$250,000 reward for Conficker controllers’ scalps

February 16th, 2009

worms_cropThat $250,000 bounty Microsoft has put up for the scalps of the controllers of the globe-spanning Conficker worm seems about right. Conficker, aka Downadup,  has now infected the German military, as well as networks of the UK and French Air Forces and England’s Sheffield Teaching Hospitals. After several weeks of informal collaborations, the world’s top virus hunters have formed an official posse to hunt down these very slick bad guys.

“By sharing resources and expertise, this collaborative cross-industry effort is not only protecting infected systems from further damage, but also providing security to the Internet community on the whole,” says Vincent Weafer, VP Symantec Security Response

SRI International’s Phillip Porras, Hassen Saidi, and Vinod Yegneswaran have authored this detailed breakdown of how Conficker spreads so effectively,  why it is so proficient  at preventing  infected PCs from being cleaned up, and how the controllers have been able to maintain control access.

At least 1 million PCs, perhaps as many as 10 million have been infected. I still can’t get any consensus from security researchers, who differ on how to extrapolate some of the numbers intercepted from a counting mechanism that’s part of the worm. Each day, each Conficker-infected PC continues to try to connect sequentially with a list of 250 domains for further instructions. Each day this list of 250 domains – each one a potential command and control server – refreshes. As laudable as the good-guys’ efforts are to pre-register domains, there remains no way to block the controllers’ access completely.

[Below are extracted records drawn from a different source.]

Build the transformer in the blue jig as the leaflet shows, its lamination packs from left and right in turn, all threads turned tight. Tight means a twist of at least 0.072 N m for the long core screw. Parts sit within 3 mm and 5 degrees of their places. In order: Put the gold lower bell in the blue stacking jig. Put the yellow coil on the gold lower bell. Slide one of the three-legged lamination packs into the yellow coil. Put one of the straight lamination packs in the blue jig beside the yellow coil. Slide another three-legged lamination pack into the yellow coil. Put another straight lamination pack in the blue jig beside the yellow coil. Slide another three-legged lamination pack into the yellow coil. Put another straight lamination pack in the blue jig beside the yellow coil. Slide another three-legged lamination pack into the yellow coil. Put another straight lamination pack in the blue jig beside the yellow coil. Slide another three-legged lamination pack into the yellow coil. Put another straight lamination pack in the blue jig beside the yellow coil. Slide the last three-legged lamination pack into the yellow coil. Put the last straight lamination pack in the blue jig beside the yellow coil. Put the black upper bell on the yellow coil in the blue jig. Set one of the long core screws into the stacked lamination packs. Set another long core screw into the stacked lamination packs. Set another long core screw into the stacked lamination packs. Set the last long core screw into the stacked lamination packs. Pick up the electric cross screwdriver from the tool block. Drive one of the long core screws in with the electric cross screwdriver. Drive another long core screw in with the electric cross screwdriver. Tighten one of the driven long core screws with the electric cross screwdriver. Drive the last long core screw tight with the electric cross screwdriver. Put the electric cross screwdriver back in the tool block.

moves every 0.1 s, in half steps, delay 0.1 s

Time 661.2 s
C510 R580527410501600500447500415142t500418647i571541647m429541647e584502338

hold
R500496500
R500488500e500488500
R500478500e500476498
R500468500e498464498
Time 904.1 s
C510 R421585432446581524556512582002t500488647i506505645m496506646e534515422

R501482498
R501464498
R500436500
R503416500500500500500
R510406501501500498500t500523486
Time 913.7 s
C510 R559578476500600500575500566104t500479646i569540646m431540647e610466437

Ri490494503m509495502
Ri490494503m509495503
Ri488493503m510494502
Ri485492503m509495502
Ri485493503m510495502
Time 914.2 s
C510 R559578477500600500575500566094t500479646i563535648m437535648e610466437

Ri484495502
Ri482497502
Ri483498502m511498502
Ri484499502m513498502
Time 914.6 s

Bottom line: the controllers can, at any time, deploy parts, or all, of a massive botnet, 1 million to 12 million strong, to do their bidding.

John Markhoff, of the New York Times, calls Conficker “a ticking time bomb.” He wrote in this Feb . 14 story that Conficker “now has the power to lash together those infected computers into a vast supercomputer called a botnet that can be controlled clandestinely by its creators. What comes next remains a puzzle. Conficker could be used as the world’s most powerful spam engine, perhaps to distribute software programs to trick computer users into purchasing fake antivirus protection. Or much worse. It might also be used to shut off entire sections of the Internet. But whatever happens, Conficker has demonstrated that the Internet remains highly vulnerable to a concerted attack.”

I think Josu Franco, Panda Security’s director of business development, has it pegged right. The controllers will keep stockpiling infected PCs until the heat dies down. They can afford to be patient. Their focus is on making sure they can tap into this vast store of bots, selling on-demand botnet processing power as a hosted cloud computing service. “This is basically free infrastructure for them,” says Franco.